TO: Companies Who Advertise on the Internet
FROM: A Concerned Viewer
DATE: August 5, 2011
cc: Television Networks
To Whom it May Concern:
Since producing the average television show is an expensive undertaking, it is understandable that television networks wish to sell time on their airwaves in the form of advertisements to defray those costs. Nothing in life is free, so it is also understandable that when those television networks make their shows available over the internet, they still wish to defray costs through advertising.
When a television network offers to sell you a slot that will have your 60 second ad play between each 6+ minute chunk of a 45 minute television show, this probably sounds like a great idea. Everyone will see your advertisement for the New! WhizBang! UberCool! Gadget! (or whatever you are selling), and they won’t see advertisements from anyone else.
However, I urge you to resist this offer. The purpose of advertising is to make me, the consumer, feel favorably towards you and/or your product, so that when I am in the market for a new Gadget, I want to spend my money on the New!WhizBang!UberCool! one. Unfortunately, if I have to watch the exact same 60 second ad more than once, it begins to inspire feelings of negativity. More than twice, and it frequently gives me the active desire to spend my money with any company except yours, because your ad is so bleepity-bleep annoying.
Thus, even when television networks are willing to sell you a deal where you can play the same ad over and over again, it’s not a good idea. You should instead spend your money on hiring clever people to create a clever ad, and allow some advertising competition. When I only see your clever ad once every third or fourth segment, it makes me compare it to all of those other ads that are decidedly not clever. That makes me look forward to your ad, and actually want to watch it. When I see your ad multiple times in a row, whether it is clever or not, I do not want to watch it. I instead mute it and do something else until the show I actually want to watch is back on.
Television Networks, you should also take note. When you set up annoying and repetitive advertising on purpose, it makes me not really want to expend the effort to watch your shows, which means your poorly-designed advertising gets one less captive audience member.
Sincerely,
Tired of All the Damn Ads
Heh. I pretty much just tune all ads out.
So, fun fact about me: if the television (or internet tv) is on, I am transfixed whether I want to watch it or not. I have never been able to tune anything out, and it has often meant I end up getting sucked into tv shows or movies I don’t even want to watch, just because someone else is watching them in the same room.

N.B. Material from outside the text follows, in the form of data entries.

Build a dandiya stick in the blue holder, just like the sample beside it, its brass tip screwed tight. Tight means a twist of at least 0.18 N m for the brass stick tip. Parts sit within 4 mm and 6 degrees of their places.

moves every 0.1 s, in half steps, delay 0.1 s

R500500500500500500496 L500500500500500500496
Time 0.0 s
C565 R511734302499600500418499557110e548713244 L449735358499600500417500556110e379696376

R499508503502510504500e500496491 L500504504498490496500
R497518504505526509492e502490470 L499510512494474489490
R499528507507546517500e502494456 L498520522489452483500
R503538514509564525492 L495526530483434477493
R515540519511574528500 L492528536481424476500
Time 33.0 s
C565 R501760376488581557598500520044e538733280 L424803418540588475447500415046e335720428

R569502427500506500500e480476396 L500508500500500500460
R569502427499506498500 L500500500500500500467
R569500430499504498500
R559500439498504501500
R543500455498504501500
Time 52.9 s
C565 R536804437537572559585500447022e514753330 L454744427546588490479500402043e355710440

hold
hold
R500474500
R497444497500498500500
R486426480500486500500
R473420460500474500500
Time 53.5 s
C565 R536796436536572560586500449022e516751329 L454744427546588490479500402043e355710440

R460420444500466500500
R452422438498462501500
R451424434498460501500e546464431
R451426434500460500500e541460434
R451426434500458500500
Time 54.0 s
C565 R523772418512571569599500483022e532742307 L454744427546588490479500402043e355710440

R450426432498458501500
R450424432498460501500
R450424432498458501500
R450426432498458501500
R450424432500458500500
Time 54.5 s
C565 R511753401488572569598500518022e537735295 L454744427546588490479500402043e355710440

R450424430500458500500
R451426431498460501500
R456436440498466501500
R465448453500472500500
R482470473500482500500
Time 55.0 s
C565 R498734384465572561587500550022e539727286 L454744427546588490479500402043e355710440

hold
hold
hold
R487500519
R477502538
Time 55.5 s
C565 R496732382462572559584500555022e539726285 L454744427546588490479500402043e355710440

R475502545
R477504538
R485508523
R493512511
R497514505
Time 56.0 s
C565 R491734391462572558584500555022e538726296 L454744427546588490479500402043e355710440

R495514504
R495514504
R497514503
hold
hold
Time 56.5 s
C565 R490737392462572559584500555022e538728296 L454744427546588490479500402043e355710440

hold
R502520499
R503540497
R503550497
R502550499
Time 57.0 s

Even when I turn the volume way down and look at another webpage while I’m waiting for the ad to finish (or put it on mute), I’m still vaguely aware of it. It’s super annoying.
And thus, the birth of product placement…can’t tune it out or zoom past it without skipping the show.
Yeah, no kidding. On the plus side, if I’m willing to wait until I wake up in the morning, I can watch the Rachel Maddow Show from a podcast with no ads for free.
This is what kills me about Hulu. They play the same commercials over and over and over and over. I’d be totally all right with having even one or two more companies advertising on there, just so I didn’t have to see the same makeup commercials five times in the course of one show.